Seminario internacional de Música y Transformación Social
La música es urgente en la guerra y en la paz
En esta última entrega de los especiales Batuta, con motivo de la celebración de los 25 años de la fundación que ha insistido en el poder transformador de la música en el conflicto que vive Colombia, este recuento de un seminario que reunió, durante cuatro días, del 4 al 7 de octubre, a decenas de expertos y experiencias que, con sus palabras, animaron a pensar cómo la música es capaz de cambiar el mundo, así muchos no lo crean.
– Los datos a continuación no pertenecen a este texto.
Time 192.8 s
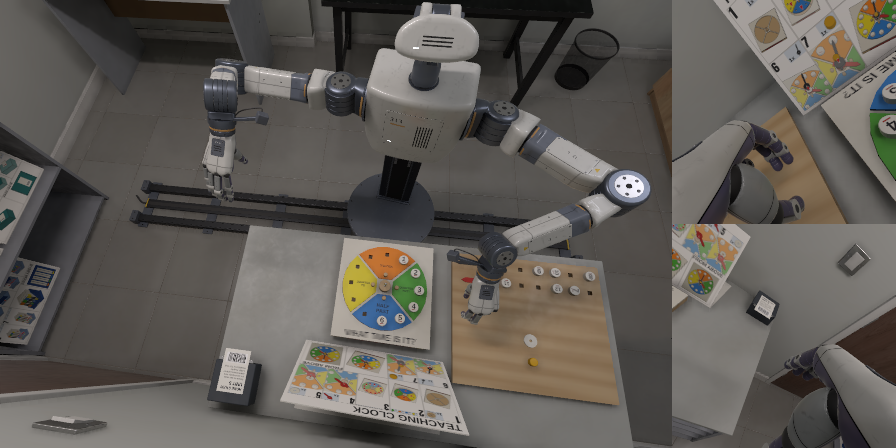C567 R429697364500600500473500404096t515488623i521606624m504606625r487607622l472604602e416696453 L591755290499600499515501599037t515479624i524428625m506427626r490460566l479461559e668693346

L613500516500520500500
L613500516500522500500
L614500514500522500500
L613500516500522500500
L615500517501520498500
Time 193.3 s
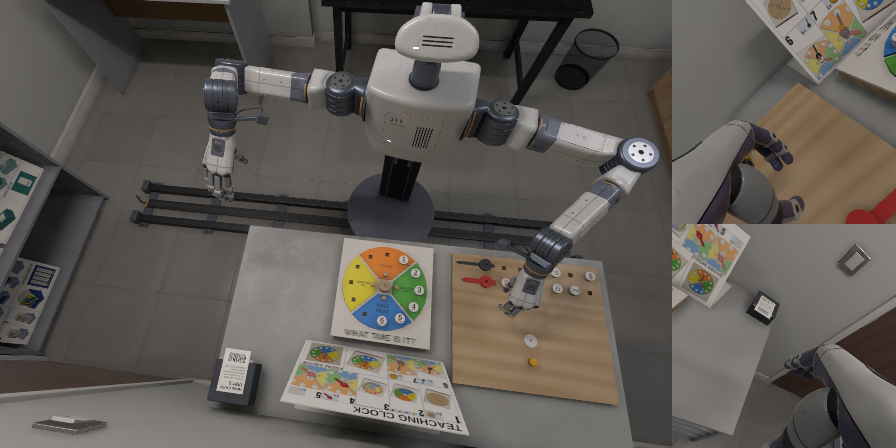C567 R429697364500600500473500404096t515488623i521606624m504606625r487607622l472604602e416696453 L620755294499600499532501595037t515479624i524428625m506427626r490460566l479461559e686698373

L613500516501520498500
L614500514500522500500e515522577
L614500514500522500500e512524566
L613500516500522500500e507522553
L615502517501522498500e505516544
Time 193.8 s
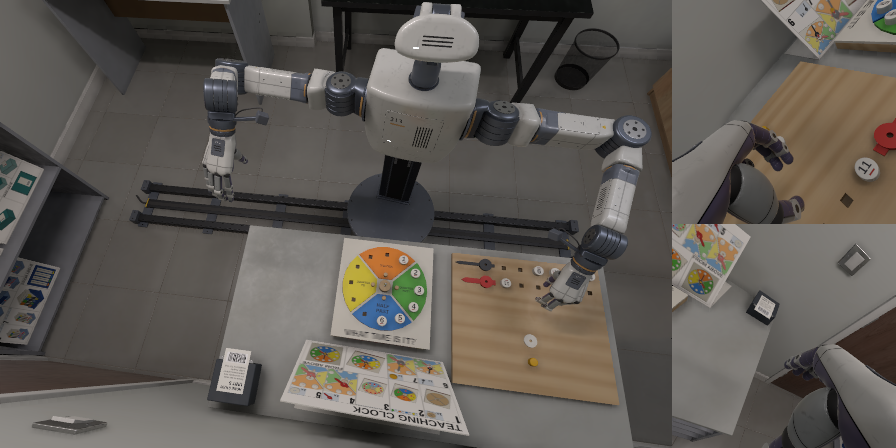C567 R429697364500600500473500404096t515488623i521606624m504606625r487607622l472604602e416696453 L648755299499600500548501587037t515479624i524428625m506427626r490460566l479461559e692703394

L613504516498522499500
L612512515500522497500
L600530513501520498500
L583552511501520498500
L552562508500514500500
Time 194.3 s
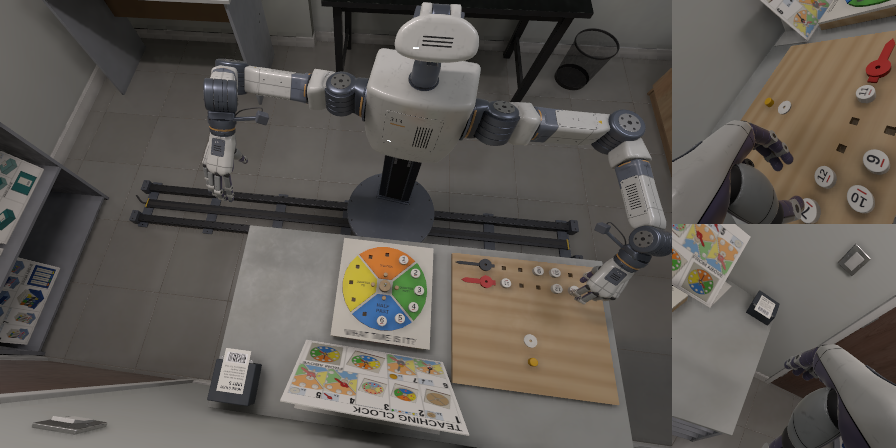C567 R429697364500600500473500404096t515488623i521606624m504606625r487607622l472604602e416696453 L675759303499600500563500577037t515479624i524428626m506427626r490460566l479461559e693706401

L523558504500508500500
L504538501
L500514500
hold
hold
No lo tuvo fácil el inicio del Seminario internacional Música y Transformación Social, convocado por la Fundación Nacional Batuta. Programado entre el martes y viernes siguientes a la victoria del no en el plebiscito por la paz en Colombia, los ánimos parecían recordar algunas líneas de esa canción de la Movida madrileña de Mecano, que aún le iban tan bien a muchos de los asistentes: “Hoy no me puedo levantar, el fin de semana me dejó fatal…”.
Y es que quién iba a estar entusiasmado en los avatares de la inclusión o la construcción de la paz cuando la realidad parecía tan cruda para artistas, académicos, gestores y periodistas, muchos de diversos continentes, que no comprendían cómo el país acababa de tomar esa decisión y le cuesta tanto dejar atrás medio siglo de estéril violencia. A los convocados por el British Council, institución por excelencia representante del soft-power del Reino Unido, la atmósfera les recordaba el Brexit y los juegos de ruleta de la democracia participativa.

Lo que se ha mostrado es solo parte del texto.